Matt, how are you connecting your scope to the current-monitoring shunts? Are you using normal probes on the 1x setting, or what?
Normal yes, set to 1X on the physical probe, yellow channel. Both channels are set DC bias. Common ground used for both probes.
On the higher current input side, the scope channel is set to 100X and connected across the 0.01 ohm shunt.
On the output side, the scope channel is set to 5X and connected across the 0.2 ohm shunt.
Only on the output voltage do I set the blue channel probe to 10X and set the scope channel to match.

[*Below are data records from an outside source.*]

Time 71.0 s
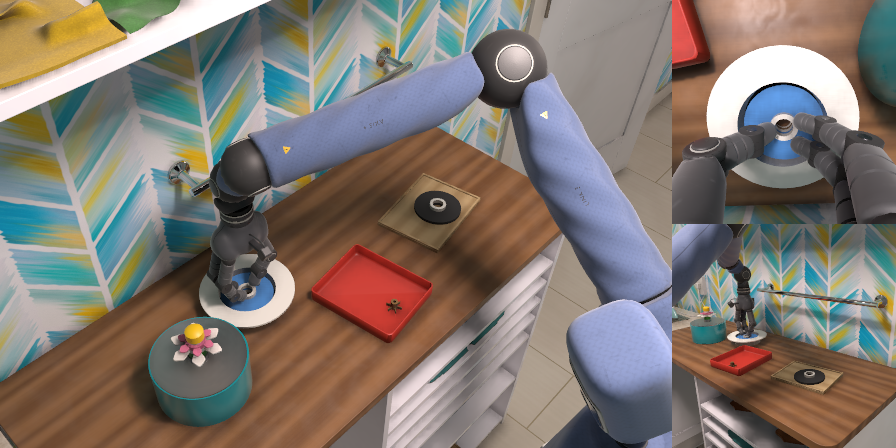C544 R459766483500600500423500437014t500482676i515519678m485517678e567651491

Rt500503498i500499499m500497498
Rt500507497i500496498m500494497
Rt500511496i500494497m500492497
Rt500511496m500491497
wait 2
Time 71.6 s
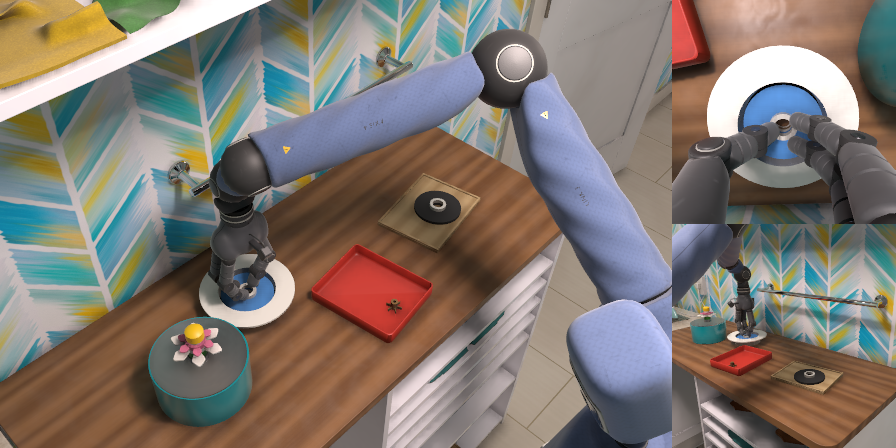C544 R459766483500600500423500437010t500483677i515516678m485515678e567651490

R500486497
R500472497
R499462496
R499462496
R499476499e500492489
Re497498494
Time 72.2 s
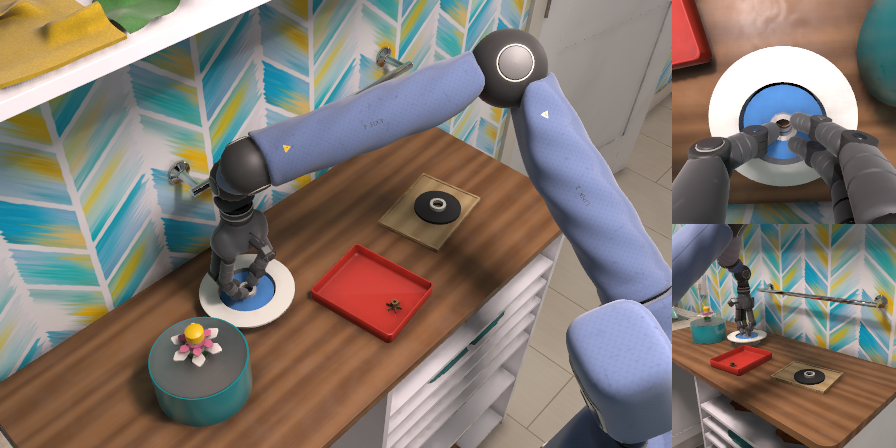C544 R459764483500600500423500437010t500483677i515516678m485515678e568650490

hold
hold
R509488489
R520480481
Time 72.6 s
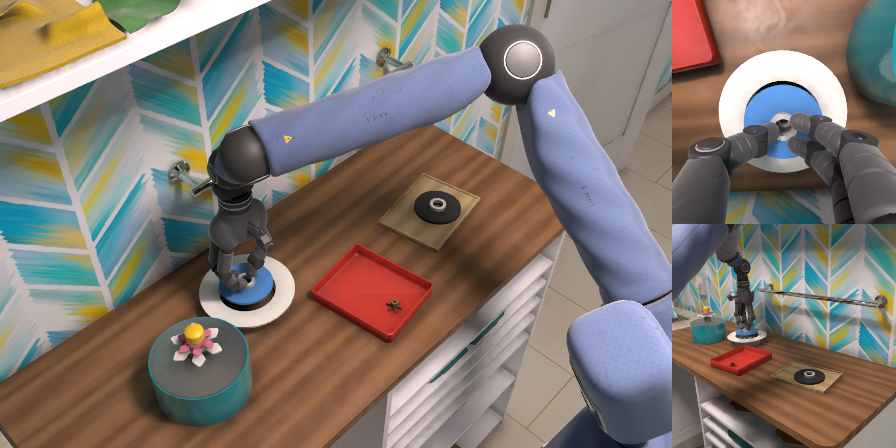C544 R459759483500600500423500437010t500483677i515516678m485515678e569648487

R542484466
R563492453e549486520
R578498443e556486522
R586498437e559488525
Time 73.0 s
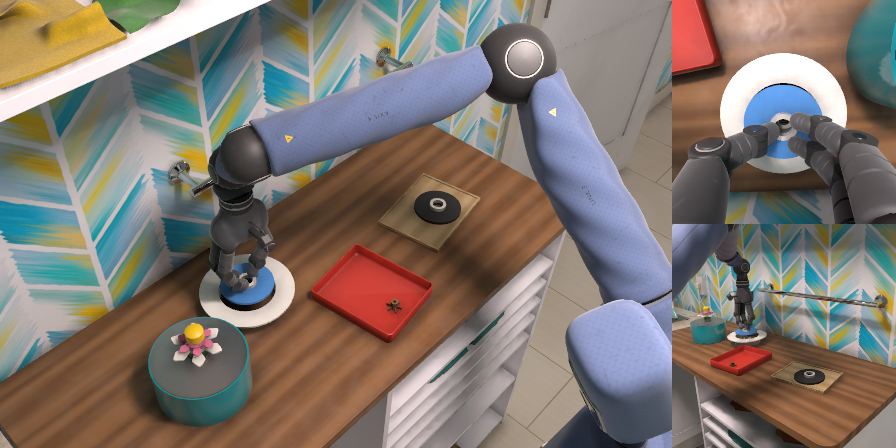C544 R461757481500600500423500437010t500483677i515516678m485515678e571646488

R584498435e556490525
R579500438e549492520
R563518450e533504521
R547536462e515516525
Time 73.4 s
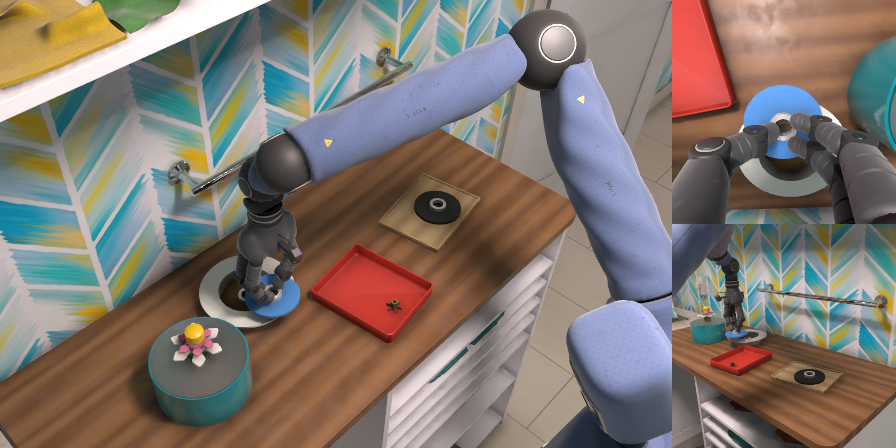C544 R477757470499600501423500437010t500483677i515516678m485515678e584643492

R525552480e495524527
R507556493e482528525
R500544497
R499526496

For the testing I leave all shunts in-place, both input and output. I keep the system running stable and just move the probes (since I don't have a fancy four channel scope like yours). This to me is actually an advantage here because any scope or probe error should be identical between input and output measurements--i.e. if the channel is 2% low, it will be 2% low on both sides.

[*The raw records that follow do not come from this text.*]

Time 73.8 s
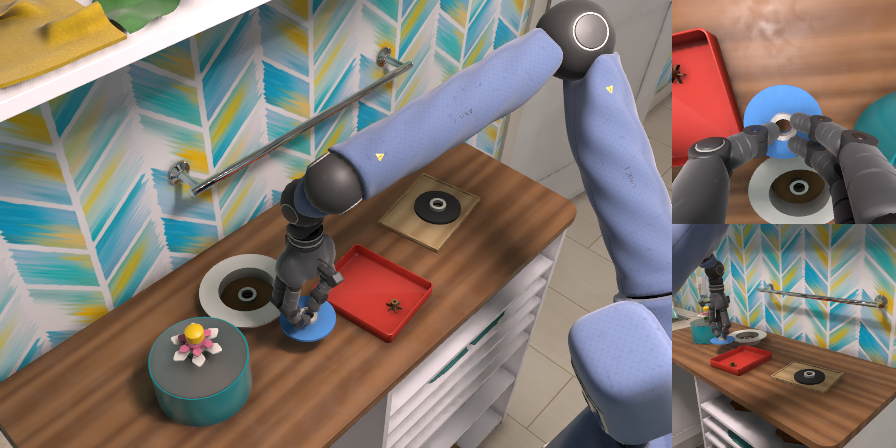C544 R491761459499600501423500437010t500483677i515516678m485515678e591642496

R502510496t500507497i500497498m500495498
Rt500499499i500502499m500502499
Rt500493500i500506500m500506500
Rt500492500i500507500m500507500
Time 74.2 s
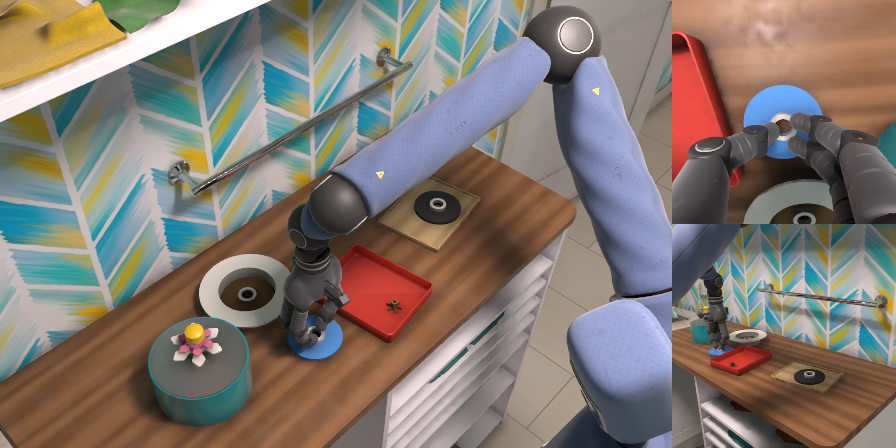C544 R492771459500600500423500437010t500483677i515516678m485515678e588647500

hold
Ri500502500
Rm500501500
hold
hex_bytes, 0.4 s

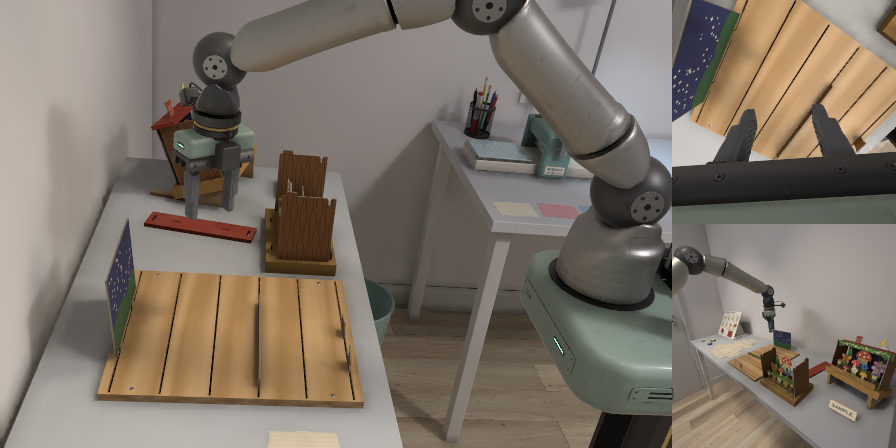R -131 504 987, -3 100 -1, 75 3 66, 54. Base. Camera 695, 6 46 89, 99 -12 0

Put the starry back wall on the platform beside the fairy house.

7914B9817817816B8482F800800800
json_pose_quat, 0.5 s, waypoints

The load is a 75 watt 110 volt halogen spot light and when driven with a known 20 watt source has identical brightness--checked just for consistency.
Using a digital handheld meter, I can confirm the scope readings are all in the ballpark, with the scope readings likely being more accurate.
This is your ballgame Tinsel; if there is anything you are suspicious of, let me know and I'll recheck it--I get no paycheck for this gizmo either way. Being shy of the 130% efficiency anyway, might as well be sure the measuring is done right now, especially while I have everything still setup.
Oh, one thing I wanted to ask about, the phasing... I'm a little surprised the current and voltage are exactly in-phase. Typically a little offset is noticed. Is this because the device is actually running at full load or is there some other reason?